La terribile resistenza dei geni immunitati “cattivi”
I geni possiedono di norma pochissime varianti, o alleli. Fanno eccezione quelli delle proteine dell’MHC, elemento essenziale del sistema immunitario, che ne hanno in media ben 2300 ciascuno, molti dei quali legati a malattie autoimmuni o a suscettibilità a malattie. Uno studio chiarisce perché nel corso dell’evoluzione la loro presenza nella popolazione non sia stata eliminata.
Le proteine del complesso maggiore di istocompatibilità (MHC) si trovano sulla superficie della maggior parte delle cellule e hanno la finzione di distinguere le struttura che appartengono all’organismo, il sé, da quelle estranee e innescare all’occorrenza lo scatenamento della risposta immunitaria.
I geni per queste proteine hanno peraltro una particolarità: mentre la maggior parte dei geni possiede, sia nell’uomo che negli altri vertebrati, solamente uno o due alleli, ossia forme varianti del gene, nella popolazione umana si contano in media ben 2300 alleli differenti per ciascuno dei sei geni che controllano le proteine MHC.
Anche se ciascuna singola persona non è portatrice di più di 12 alleli, questa incredibile proliferazione ha finora costituito un enigma: “Il mistero – osserva Jason Kubinak, primo autore di un articolo pubblicato sui “Proceedings of the National Academy of Sciences” che chiarisce alcuni punti essenziali del problema – è perché ci siano così tante versioni differenti degli stessi geni MHC nella popolazione umana, soprattutto perché molte persone portano MHC che li rendono suscettibili a molti patogeni e a malattie autoimmuni.”
Le cellule dendritiche sono fra quelle che maggiormente esprimono le proteine MHC
“È naturale che si conservino i geni che combattono la malattia”, dice Kubinak. “Aiutano a sopravvivere, e quindi nel corso del tempo quei geni MHC diventano più comune nella popolazione perché le persone che li portano possono sopravvivere e avere figli.”
Ma, col tempo, alcuni patogeni mutano ed evolvono per diventare meno riconoscibile all’MHC ed eludere la risposta immunitaria.

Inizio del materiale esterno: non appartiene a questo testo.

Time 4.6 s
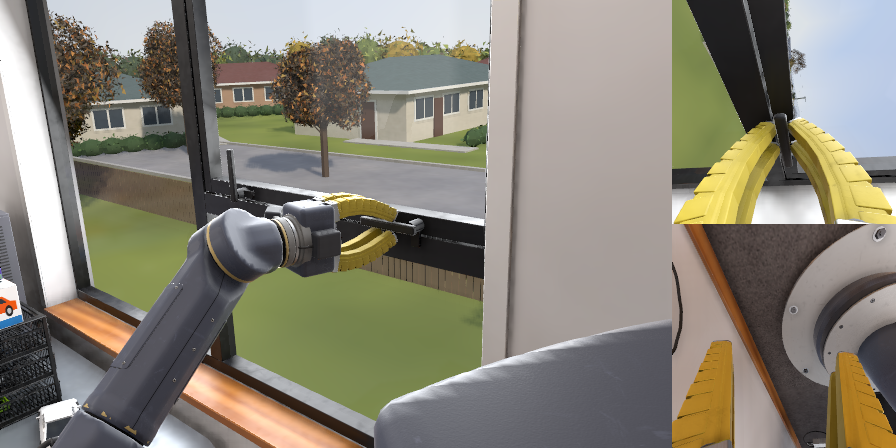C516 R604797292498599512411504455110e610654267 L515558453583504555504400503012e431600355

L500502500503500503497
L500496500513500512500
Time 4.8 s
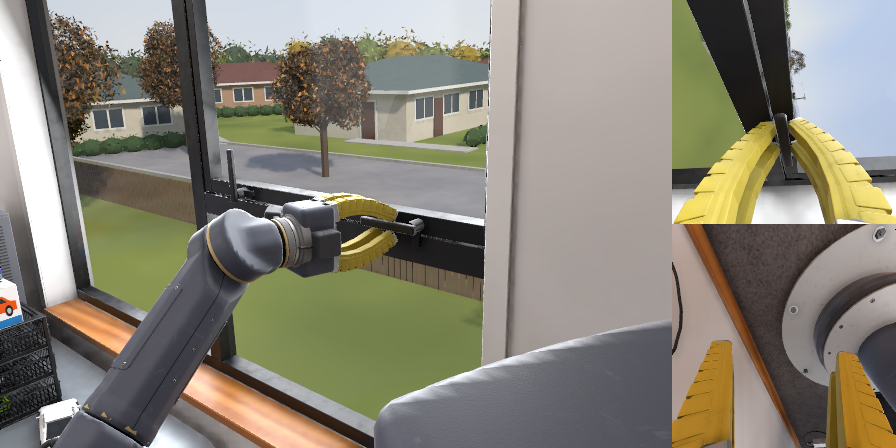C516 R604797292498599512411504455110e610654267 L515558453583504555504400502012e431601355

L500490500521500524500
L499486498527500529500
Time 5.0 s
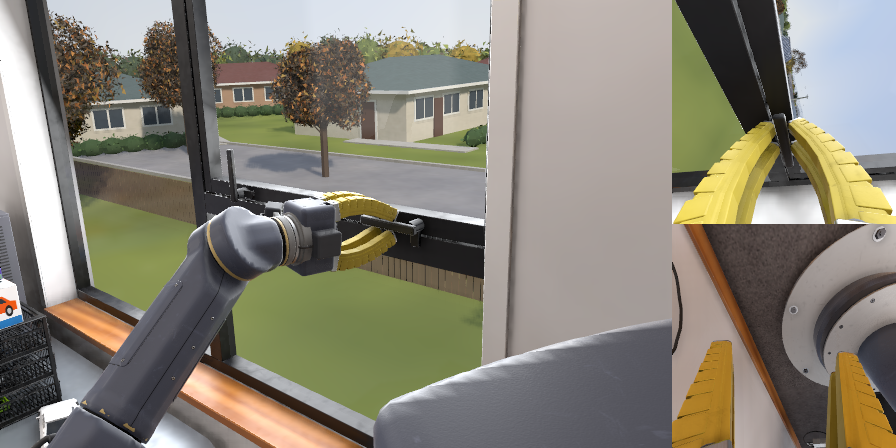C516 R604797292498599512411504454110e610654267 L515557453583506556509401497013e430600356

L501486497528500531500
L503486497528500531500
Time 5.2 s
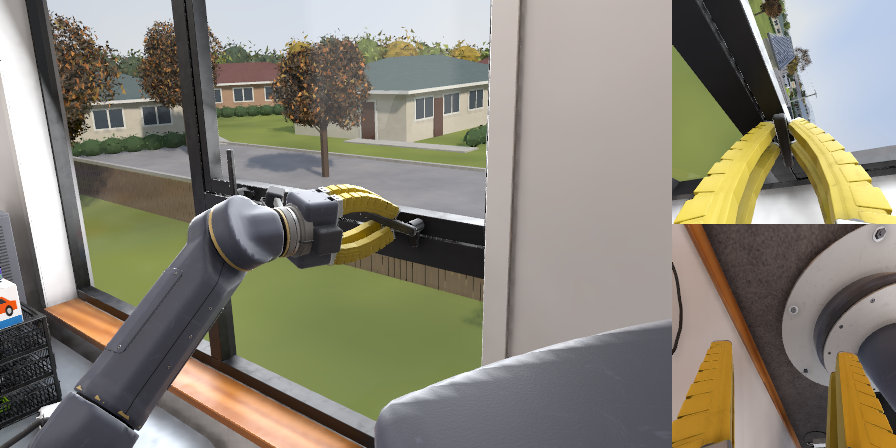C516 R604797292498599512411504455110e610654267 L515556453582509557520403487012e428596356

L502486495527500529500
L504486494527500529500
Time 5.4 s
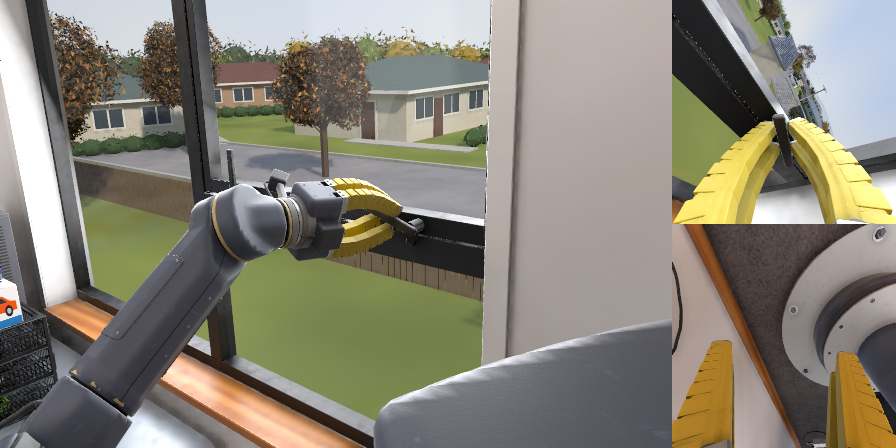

Come risultato, gli agenti patogeni possono prosperare. Chi è portatore di questi MHC che hanno “perso questa battaglia” contro i patogeni sono quindi predisposti ad ammalarsi e magari a soccombere. Si è pensato quindi che i geni MHC di suscettibilità alla malattia esaminato alla fine dovrebbero scomparire dalla popolazione: per molti MHC tuttavia le cose non vanno così. Le ragioni sono state finora oggetto di controversia e si è ipotizzato anche che potesse essere coinvolto il fatto che nella scelta del partner esiste la tendenza a orientarsi, guidati dall’olfatto, a quanti possiedono un sistema MHC differente dal proprio in modo da aumentare lo spettro di capacità difensive della prole.
In una serie di esperimenti condotti su gruppi di topi geneticamente identici a meno di tre alleli di geni MHC messi in contatto con un retrovirus, i ricercatori dell’Università dello Utah a Salt Lake City, autori dell’articolo, sono riusciti a individuare due cause della mancata scomparsa degli alleli. In primo luogo, alcuni ceppi ormai rari di MHC traggono un un vantaggio dal fatto di non essere più “sotto osservazione” da parte dei patogeni, tanto da poter tornare a essere in grado di rilevare e combattere quei patogeni che li avevano sconfitti una volta che questi, impegnati nella loro corsa agli armamenti, hanno subito una serie di altre mutazioni. Inoltre, alcuni MHC rari possono innescare la risposta immunitaria contro patogeni completamente diversi.
Di fatto, scrivono i ricercatori, lo studio conferma sperimentalmente il modello della coevoluzione antagonista fra un virus e il suo ospite, ma dai risultati dello studio si possono trarre anche altre conclusioni. In primo luogo che l’uso di antibiotici per aumentare la produttività negli allevamenti rappresenta una delle ragioni principali malattie umane sempre più resistenti agli antibiotici. L’allevamento selettivo per ottenere capi che forniscano più latte e più carne ha ridotto la diversità genetica del bestiame, compresa quella relativa al loro MHC.
In secondo luogo, la diminuzione delle popolazioni delle specie in pericolo ne abbassa la diversità genetica, e questo a sua volta le rende un bersaglio ulteriormente più facile dei patogeni; pertanto, osservano i ricercatori, sarebbe auspicabile riuscire a ibridare queste specie in pericolo con portatori di MHC protettivi.
Infine, la conservazione o l’incremento della variabilità genetica dell’MHC, sia nelle persone sia in altri organismi, è importante per limitare la diffusione e l’evoluzione delle malattie emergenti. In effetti, ha sottolineato Kubinak, facendo evolvere un virus nei topi si osserva lo sviluppo di nuove malattie.